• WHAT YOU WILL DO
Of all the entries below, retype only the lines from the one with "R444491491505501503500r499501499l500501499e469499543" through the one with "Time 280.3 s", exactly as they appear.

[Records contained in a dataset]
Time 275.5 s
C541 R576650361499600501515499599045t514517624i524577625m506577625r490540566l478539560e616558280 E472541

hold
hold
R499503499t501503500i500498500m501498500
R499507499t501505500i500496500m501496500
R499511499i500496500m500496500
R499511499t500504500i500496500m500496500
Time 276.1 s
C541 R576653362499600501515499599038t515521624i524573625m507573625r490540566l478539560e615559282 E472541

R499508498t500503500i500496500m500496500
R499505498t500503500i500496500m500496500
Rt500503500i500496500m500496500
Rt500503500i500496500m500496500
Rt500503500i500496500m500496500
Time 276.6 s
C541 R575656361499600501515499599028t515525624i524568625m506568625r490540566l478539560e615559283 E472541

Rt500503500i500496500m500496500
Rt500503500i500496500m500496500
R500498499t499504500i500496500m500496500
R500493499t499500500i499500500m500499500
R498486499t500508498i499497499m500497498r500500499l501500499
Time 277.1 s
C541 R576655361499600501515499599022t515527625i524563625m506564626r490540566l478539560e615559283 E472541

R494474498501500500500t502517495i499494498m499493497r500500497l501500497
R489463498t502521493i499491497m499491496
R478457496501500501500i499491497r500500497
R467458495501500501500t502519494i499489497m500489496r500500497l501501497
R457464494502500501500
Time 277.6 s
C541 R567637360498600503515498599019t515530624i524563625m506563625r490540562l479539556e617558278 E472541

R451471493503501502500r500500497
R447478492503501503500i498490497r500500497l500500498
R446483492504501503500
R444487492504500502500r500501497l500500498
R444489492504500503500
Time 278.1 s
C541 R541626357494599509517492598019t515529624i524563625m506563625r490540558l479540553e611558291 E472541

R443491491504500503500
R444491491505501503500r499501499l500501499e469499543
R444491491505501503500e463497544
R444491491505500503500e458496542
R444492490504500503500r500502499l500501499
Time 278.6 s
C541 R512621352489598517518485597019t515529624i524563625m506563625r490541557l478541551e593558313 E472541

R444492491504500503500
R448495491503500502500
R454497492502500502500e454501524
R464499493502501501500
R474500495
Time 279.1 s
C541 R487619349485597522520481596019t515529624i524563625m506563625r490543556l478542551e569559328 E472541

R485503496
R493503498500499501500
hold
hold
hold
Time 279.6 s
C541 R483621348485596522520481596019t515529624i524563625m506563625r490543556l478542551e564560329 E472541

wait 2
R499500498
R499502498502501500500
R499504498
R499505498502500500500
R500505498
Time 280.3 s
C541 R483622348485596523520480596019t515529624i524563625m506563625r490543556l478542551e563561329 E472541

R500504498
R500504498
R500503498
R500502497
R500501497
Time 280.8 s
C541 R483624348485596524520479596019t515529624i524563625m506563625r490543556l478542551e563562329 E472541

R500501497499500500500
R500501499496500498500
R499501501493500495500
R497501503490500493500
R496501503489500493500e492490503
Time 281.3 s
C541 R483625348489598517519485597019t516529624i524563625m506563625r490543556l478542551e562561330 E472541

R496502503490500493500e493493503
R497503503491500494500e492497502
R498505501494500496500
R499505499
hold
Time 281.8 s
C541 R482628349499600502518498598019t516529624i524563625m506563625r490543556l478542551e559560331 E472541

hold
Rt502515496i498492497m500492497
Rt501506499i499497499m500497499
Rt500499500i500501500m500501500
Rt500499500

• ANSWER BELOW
R444491491505501503500r499501499l500501499e469499543
R444491491505501503500e463497544
R444491491505500503500e458496542
R444492490504500503500r500502499l500501499
Time 278.6 s
C541 R512621352489598517518485597019t515529624i524563625m506563625r490541557l478541551e593558313 E472541

R444492491504500503500
R448495491503500502500
R454497492502500502500e454501524
R464499493502501501500
R474500495
Time 279.1 s
C541 R487619349485597522520481596019t515529624i524563625m506563625r490543556l478542551e569559328 E472541

R485503496
R493503498500499501500
hold
hold
hold
Time 279.6 s
C541 R483621348485596522520481596019t515529624i524563625m506563625r490543556l478542551e564560329 E472541

wait 2
R499500498
R499502498502501500500
R499504498
R499505498502500500500
R500505498
Time 280.3 s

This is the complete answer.